Last updated : 20 September 2004 By Pancho Villa
After gaining just one point from trips to Charlton and West Brom, Villa again demonstrated their burgeoning homesickness as they failed to beat another newly promoted side, Norwich City, at Carrow Road on Saturday.

The game had started brightly though, and when Thomas Hitzlserger picked up the ball inside the Norwich half with only 30 seconds on the clock, jinked through midfield and spread the ball out wide to Gareth Barry in space, many expected a Villa onslaught. But like Barry's testing cross, it never came.

In truth, David O’Leary’s side rarely looked troubled with Norwich in possession, as they pumped up long balls to David Bentley and Darren Huckerby, neither of them 6ft tall, which were easily dealt with by Olof Mellberg and Mark Delaney. Any team that counts upon ex-Tottenham substitute Gary Docherty for goals is going to struggle, but for all Villa’s possession, the visitors seemed equally toothless at the other end.

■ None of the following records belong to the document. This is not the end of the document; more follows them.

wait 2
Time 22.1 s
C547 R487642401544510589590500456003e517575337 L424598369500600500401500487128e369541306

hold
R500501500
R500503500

O’Leary’s men are prone to spells when their lack of attacking bite make T4’s interviewing technique look positively cutting, and this dearth is likely to haunt them again before the season is over. Back in the side, Carlton Cole had two gilt-edged opportunities, after finding himself bearing down on the goalkeeper in the first half, he then had a headed chance after the break, following a quick attack and cross down the left by JLloyd Samuel. However, both attempts were so implausibly limp and submissive, they made Graham Norton look like Robocop.

The midfield was also complicit in the sloppy display, with too many innocuous balls and players dallying for too long when in possession. It was the footballing equivalent of an eleven-year-old girl, nervously twisting her pig-tails as she asked out one of the sixth-formers. All youthful naivety, no nous. Having said that, it was the youngest member of the side, 19-year-old Steven Davis, making his debut as a second-half substitute, who almost stole the three points for Villa in the dying moments.

But it was not to be and the result could have been worse for the visitors when another replacement, Damien Francis then forced a good save out of Thomas Sørenson at the other end. It was the Danish goalkeeper’s first real action of the afternoon.